Four singers and musical director Lee Freeman at the keyboard here celebrate eight Jewish entertainment names. They are only a handful of the very many Jewish writers, composers, directors, choreographers, designers and performers who have made a major contribution to show business history. This evocative selection of their work offers two hours of musical entertainment drawn from a century of song, dance and comedy.
The programme begins with Al Jonson and follows him with Sophie Tucker, Groucho Marx, Fanny Brice, Zero Mostel, Barbra Streisand, Bette Midler and Burt Bacharach. It is not just a sequence of the songs associated with them. Chris Burgess provides a script that offers us mini-biographies of each of them; an anecdotal record of both professional and private lives that this talented cast present so freshly that one could think it improvised.
Songs associated with them are carefully chosen to fit into that story, often a reflection of their Jewishness, though of course they are favourites too, but this is not just a show for a Jewish audience and much of its humour is self-deprecating.
Four barstools and a keyboard are the only setting (at least at this venue); the singers in black waistcoats and white shirts, and black dresses. The second half bursts into colour with the ladies in red and blue and the men in shirts of slightly darker hue but, though the production values may be simple, this is no formal concert performance.
Director and choreographer Stewart Nicholls creates an animated presentation that keeps the performers interacting, allowing them to exploit the humour or the pathos of each piece of the story with snatches of dance that spring spontaneously from the song or situation.

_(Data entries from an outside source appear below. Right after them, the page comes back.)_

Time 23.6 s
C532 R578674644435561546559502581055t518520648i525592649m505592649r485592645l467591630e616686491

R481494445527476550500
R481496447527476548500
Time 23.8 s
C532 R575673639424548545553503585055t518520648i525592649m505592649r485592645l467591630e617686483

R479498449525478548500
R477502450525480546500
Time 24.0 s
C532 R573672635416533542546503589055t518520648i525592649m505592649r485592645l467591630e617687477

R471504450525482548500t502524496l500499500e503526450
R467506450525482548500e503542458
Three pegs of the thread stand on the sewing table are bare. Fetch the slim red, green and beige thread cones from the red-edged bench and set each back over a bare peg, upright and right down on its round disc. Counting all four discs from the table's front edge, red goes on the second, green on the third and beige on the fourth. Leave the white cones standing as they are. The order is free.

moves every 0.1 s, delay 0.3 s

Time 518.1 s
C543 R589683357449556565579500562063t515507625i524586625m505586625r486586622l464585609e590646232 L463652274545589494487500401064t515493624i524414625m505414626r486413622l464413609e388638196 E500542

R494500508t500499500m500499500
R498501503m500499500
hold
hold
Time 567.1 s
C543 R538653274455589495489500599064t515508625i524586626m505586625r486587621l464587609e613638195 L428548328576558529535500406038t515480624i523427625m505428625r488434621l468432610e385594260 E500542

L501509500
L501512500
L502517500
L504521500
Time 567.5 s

The story telling is passed between the actors and the songs often involve all of them, though individuals may sometimes represent a particular performer. Although an occasional iconic gesture or characteristic phrasing conjures up the artist, there is no attempt at impersonation and the success of these performers lies in making the songs their own.

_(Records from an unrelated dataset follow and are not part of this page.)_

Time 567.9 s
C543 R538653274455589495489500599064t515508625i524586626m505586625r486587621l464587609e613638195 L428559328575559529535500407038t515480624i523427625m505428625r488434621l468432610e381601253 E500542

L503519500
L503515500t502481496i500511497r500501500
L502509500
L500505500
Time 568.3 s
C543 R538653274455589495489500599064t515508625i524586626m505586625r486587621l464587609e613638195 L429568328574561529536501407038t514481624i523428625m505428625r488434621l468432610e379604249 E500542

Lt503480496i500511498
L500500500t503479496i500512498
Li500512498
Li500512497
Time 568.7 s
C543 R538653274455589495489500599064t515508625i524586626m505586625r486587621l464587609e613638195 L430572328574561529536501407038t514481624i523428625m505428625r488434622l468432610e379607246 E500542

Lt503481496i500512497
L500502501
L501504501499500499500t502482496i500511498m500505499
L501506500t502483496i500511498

Martin Neely, arms-outstretched as Al Jolson, a Lithuanian rabbi’s son, singing “Mammy” and Molly Marie Walsh as Sophie Tucker come with reminders that many Jewish entertainers had to begin in black-face. Did you know Jolson’s dresser had to run the taps in his dressing room to hide the applause for other performers? This show celebrates these people warts and all.
We don’t just get “My Yiddisher Mamma” but Tucker’s humour too—and the raunchiness of Bette Middler who, after singing “Matchmaker, Matchmaker” 1,324 times while in the run of Fiddler on the Roof, left the show to team up with Barry Manilow (as pianist) to do cabaret in gay bathhouses.
There is Zero Mostel, star of Fiddler, rejected after being branded as a communist but offered the role of Tevye by the very man who had got him blacklisted: Jerome Robbins (also Jewish).
Fanny Brice, “a cartoon in flesh” her self-description, of whom they said she “cut her nose to spite her race”, had a bad time with her husbands, especially Nick Arnstein, so “My Man” became an ironic number. Brice was a great role for Barbra Streisand so Funny Girl songs feature in her segment too, but also Hello Dolly and her own movie Yentl, a rebellious statement against the very male-centred “Tradition” of Fiddler. That is all summed up in “Where is it Written” here sung by Molly.
This cavalcade of song does not only represent performers, these numbers often had Jewish composers and lyricists and the eighth “legend” the show celebrates is composer Burt Bacharach. He is a man who at first did not embrace his roots, then found himself working alongside the many Jewish musicians in Broadway’s Brill Building.
His “Anyone who had a Heart” is paired with comment on his relationship with a daughter who committed suicide but the emphasis is on his large and beautifully crafted output. Of his own work “Alfie” was apparently his favourite song; it took Cilla Black 32 takes before he was satisfied with their recording. Here it gets a gentle rendering from Steven Serlin before a rousing “What’s New Pussycat” and a lively Bacharach medley.
The Jewish Legends is a musical feast of more than 30 numbers celebrating eight greats but there have been many more legendary Jewish performers and songwriters and there are signs this could be just the first of a series of shows.
The Jewish Legends will be running at Upstairs at the Gatehouse 3-15 March.